Reached Muang Vang Vieng a quarter to two, as expected, with a stop at Kasi. Found a nice cheap guesthouse next to the river, the Saysong Guesthouse (try to get the rooms on the bottom floor, much nicer. We got a 3 bedder with hot water for 6 dollars in total. The rooms on the upper floor are still, ahem, under construction, but still available for a paltry 3 dollars for a spacious 3 bedder, shared bathrooms down the corridor). I've never really cared that much about the places i stay in though. "Seriously, how much time do you think you are going to spend in the room?", as one Israeli puts it in perspective when we were stranded at night in Luang Prabang looking at fleapit after fleapit, having arrived after the army of backpackers got off the boat from Pak Mong - rush hour traffic for Luang Prabang, with every backpacker scrambling for rooms. That was about as rushed as it got in tranquil, somnambulant Luang Prabang, and i might add, Lao in general.
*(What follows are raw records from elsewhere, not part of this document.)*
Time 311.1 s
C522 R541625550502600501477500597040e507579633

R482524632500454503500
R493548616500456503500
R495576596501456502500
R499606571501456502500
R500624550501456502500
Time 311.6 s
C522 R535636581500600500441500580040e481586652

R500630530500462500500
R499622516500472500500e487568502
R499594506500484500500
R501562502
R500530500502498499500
But back to Vang Vieng. At 4 the pick up, with our tractor tyre inner tubes (henceforth tubes =) tied down on the roof dropped us off at the Organic Mulberry Farm, where it was a short hop with our tubes over our shoulders before we were at the Nam Song. Beautiful, clear waters, and flanked by some really amazing karst mountains. Now if i had been here 2 years ago i might have excelled in A level geography, it left that indelible an impression on me.
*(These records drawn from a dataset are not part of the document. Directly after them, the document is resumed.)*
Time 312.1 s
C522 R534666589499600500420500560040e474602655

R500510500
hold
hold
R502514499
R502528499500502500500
Southeast Asian veterans looking at this (im pretending i have an audience here, humour me) are probably sniggering at the time we set off. 4 in the afternoon. In Lao last light is around 6 30. And guess how long a tubing tour takes - 4 hours or so. Do the maths and you would realise that we would still be and were, floating on the Nam Song past 7 o clock at night. And unluckily for us, it turned out to be one of the colder days in Vang Vieng, with it already being cold season.
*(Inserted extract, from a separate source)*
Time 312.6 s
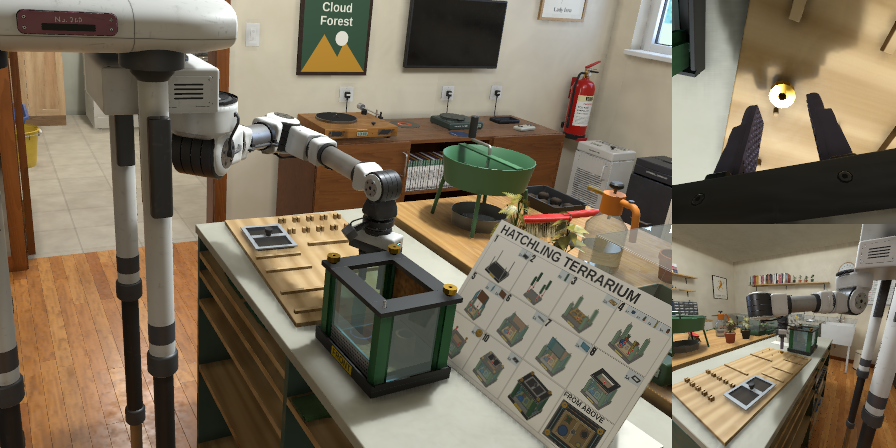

By 5 we were feeling a bit chilly. By 6 we were shivering a bit, thanks to the fading sunlight and the splashing match that occurred earlier. By 7 our bottoms and hands were numb, and we were looking for the nearest river bar to evacuate to, and as Murphy's law would have it, we just left the last river bar behind. We finally got up at some muddy embankment that had this wooden sign nailed to a tree - tuk tuk to town. Saved, from a certain fate of drifting down the Nam Song and into Vientiane through the night, as one guy candidly put it.